Symptoms might include

  • Teeth grinding or clenching, maybe loud enough to wake up your partner
  • Teeth that are flattened, fractured, chipped or loose
  • Worn out tooth enamel
  • Regular tooth pain or sensitivity
  • Tired/tight jaw muscles, or a locked jaw that won’t open or close completely
  • Jaw, neck or face pain or soreness
  • Pain that feels like an earache
  • Dull headache starting in the temples
  • Damage from chewing on the inside of your cheek
  • Sleep disruption

Causes

It is not completely understood what causes bruxism, but it may be due to a combination of physical, psychological and genetic factors. Bruxism may be due to emotions such as anxiety, stress, anger, frustration or tension. Or it may be a habit during deep concentration.

Risk factors

  • Stress, anger, frustration.
  • Age: common in young children, but it usually goes away eventually.
  • Personality type: aggressive, competitive or hyperactive personality.
  • Medications and other substances: certain antidepressants, smoking, caffeinated beverages or alcohol, recreational drugs.
  • Family members with bruxism.
  • Other disorders: some mental health and medical disorders, such as Parkinson’s disease, dementia, epilepsy, night terrors, sleep apnea, and  ADHD.

Early diagnosis of bruxism is advantageous, due to the possible damage that may be incurred and the detrimental effect on quality of life.
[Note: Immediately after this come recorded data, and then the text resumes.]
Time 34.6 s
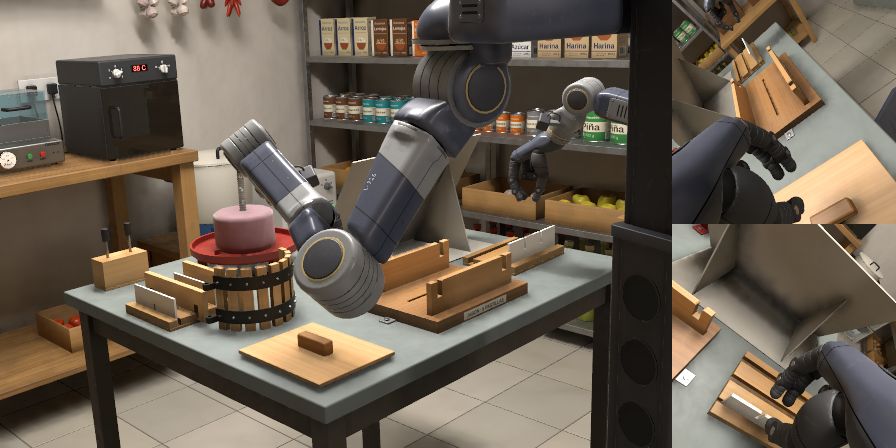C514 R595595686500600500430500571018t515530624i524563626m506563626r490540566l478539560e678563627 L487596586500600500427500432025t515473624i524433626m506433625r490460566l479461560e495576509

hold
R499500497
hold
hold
A diagnosis of bruxism is usually made clinically, and is mainly based on the person’s history (e.g. reports of grinding noises) and the presence of typical signs and symptoms.

Most common treatments for bruxism include bite splints/nightgurads, balancing the bite by minor sanding down or physical exercises, massage and stretching. In more severe cases of bruxism more wide range of treatments such as prosthetic treatments must be done.